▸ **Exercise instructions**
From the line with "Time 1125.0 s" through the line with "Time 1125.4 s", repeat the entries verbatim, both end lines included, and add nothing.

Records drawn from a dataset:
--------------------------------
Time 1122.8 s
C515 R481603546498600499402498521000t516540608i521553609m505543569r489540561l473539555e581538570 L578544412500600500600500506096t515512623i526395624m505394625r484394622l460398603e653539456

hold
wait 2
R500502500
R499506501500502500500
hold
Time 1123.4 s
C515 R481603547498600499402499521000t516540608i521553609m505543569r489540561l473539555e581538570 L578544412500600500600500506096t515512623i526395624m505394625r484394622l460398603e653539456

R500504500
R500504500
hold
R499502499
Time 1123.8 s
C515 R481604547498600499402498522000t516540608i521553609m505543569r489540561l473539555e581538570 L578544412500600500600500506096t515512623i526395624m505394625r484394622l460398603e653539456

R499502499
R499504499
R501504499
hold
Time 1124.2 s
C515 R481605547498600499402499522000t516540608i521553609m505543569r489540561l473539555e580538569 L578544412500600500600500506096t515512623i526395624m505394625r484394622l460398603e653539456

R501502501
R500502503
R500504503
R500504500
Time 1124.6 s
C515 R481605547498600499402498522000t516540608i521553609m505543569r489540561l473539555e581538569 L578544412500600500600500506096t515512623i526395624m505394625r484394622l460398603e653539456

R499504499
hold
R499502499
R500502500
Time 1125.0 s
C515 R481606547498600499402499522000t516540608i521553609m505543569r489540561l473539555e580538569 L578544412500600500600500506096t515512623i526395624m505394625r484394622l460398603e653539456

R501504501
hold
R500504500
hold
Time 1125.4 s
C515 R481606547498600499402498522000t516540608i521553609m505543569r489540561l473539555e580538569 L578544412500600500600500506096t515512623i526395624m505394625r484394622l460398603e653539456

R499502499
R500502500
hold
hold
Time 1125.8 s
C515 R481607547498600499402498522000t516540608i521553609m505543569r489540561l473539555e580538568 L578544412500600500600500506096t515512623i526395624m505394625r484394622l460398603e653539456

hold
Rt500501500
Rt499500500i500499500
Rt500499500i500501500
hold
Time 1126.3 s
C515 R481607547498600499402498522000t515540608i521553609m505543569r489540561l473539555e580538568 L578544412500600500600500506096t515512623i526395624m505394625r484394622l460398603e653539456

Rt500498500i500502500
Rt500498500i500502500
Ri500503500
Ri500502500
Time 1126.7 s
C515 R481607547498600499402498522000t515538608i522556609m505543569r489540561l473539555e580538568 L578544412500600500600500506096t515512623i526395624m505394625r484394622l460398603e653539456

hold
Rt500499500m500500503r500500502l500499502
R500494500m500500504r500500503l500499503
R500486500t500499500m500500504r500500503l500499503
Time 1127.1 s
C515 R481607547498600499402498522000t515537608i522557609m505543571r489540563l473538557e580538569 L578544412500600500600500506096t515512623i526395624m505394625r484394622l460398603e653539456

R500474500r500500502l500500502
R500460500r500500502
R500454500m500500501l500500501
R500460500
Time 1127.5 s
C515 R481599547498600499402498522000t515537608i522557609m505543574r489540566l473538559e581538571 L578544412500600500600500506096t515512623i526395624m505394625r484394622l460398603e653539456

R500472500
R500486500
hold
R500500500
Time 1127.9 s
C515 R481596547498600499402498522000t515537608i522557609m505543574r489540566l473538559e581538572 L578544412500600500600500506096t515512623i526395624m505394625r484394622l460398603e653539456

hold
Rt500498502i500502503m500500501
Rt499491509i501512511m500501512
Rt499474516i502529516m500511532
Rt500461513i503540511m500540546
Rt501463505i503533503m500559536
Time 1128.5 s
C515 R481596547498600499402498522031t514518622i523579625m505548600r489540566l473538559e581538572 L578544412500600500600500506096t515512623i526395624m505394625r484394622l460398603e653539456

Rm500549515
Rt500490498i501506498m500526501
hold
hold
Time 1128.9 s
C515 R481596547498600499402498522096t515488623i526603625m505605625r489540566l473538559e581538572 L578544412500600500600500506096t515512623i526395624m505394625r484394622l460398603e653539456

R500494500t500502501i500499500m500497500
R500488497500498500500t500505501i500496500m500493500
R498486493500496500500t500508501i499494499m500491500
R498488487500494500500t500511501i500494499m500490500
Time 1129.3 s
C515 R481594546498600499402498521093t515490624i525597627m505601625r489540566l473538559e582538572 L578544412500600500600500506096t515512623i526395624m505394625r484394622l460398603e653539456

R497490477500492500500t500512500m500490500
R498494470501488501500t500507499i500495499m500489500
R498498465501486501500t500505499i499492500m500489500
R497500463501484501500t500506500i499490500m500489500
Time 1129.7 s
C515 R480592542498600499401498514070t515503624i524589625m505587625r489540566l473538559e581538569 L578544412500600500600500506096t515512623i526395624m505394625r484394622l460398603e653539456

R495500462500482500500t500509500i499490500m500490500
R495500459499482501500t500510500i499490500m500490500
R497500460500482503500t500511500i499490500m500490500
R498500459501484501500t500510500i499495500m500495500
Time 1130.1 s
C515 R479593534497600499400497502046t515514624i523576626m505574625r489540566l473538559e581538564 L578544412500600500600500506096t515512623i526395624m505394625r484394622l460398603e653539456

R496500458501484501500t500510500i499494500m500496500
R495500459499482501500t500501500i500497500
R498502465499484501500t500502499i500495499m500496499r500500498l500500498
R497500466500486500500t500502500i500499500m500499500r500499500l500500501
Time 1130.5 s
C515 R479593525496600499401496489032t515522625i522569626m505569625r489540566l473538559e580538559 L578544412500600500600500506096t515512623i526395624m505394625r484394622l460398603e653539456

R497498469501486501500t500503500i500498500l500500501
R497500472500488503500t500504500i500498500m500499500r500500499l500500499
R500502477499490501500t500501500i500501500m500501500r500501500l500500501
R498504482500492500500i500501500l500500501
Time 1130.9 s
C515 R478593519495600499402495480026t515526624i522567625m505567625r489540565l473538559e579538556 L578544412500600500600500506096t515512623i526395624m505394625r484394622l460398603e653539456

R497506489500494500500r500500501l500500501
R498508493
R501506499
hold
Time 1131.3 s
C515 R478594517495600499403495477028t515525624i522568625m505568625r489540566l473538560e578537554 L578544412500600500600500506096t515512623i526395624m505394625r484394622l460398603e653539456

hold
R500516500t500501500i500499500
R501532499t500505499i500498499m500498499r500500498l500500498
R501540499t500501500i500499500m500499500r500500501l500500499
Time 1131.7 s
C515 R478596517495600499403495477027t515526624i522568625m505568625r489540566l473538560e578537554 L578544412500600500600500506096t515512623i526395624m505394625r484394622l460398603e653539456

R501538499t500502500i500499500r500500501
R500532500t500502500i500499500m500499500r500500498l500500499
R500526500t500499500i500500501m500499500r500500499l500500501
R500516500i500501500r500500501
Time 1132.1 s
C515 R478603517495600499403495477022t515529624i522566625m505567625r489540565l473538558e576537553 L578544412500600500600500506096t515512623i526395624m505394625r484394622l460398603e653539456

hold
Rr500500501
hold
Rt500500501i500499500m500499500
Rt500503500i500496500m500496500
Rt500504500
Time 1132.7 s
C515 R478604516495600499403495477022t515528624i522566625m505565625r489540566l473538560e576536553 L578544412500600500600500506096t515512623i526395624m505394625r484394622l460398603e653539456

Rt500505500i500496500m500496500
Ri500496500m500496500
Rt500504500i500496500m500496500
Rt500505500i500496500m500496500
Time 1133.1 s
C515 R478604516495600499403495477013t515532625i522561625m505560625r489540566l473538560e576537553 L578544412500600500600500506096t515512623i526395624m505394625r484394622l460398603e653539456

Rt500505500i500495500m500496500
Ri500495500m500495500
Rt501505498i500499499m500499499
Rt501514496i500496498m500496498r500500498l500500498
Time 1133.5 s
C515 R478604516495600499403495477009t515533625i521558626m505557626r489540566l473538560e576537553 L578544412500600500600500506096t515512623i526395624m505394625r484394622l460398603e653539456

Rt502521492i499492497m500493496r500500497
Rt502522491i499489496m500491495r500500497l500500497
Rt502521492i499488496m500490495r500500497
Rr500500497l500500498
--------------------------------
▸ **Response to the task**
Time 1125.0 s
C515 R481606547498600499402499522000t516540608i521553609m505543569r489540561l473539555e580538569 L578544412500600500600500506096t515512623i526395624m505394625r484394622l460398603e653539456

R501504501
hold
R500504500
hold
Time 1125.4 s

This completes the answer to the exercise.